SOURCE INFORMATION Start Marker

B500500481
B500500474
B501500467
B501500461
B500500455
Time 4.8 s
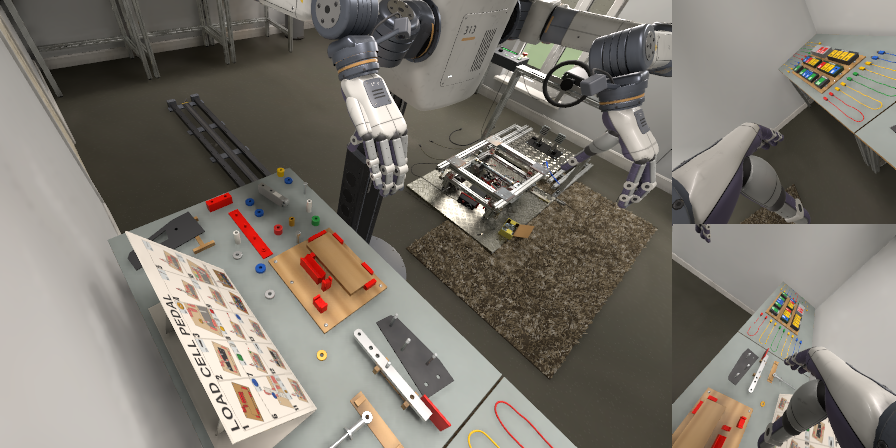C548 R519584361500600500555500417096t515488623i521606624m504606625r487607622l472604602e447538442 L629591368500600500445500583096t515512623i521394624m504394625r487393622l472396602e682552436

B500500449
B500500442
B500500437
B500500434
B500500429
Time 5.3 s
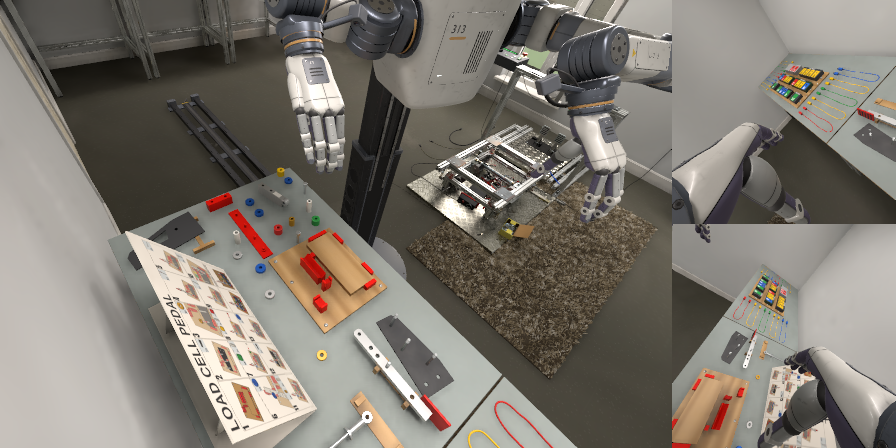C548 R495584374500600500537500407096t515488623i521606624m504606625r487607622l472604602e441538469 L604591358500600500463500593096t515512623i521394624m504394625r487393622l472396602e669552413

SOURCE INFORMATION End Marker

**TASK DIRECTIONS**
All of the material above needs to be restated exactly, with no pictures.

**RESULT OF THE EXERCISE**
B500500481
B500500474
B501500467
B501500461
B500500455
Time 4.8 s
C548 R519584361500600500555500417096t515488623i521606624m504606625r487607622l472604602e447538442 L629591368500600500445500583096t515512623i521394624m504394625r487393622l472396602e682552436

B500500449
B500500442
B500500437
B500500434
B500500429
Time 5.3 s
C548 R495584374500600500537500407096t515488623i521606624m504606625r487607622l472604602e441538469 L604591358500600500463500593096t515512623i521394624m504394625r487393622l472396602e669552413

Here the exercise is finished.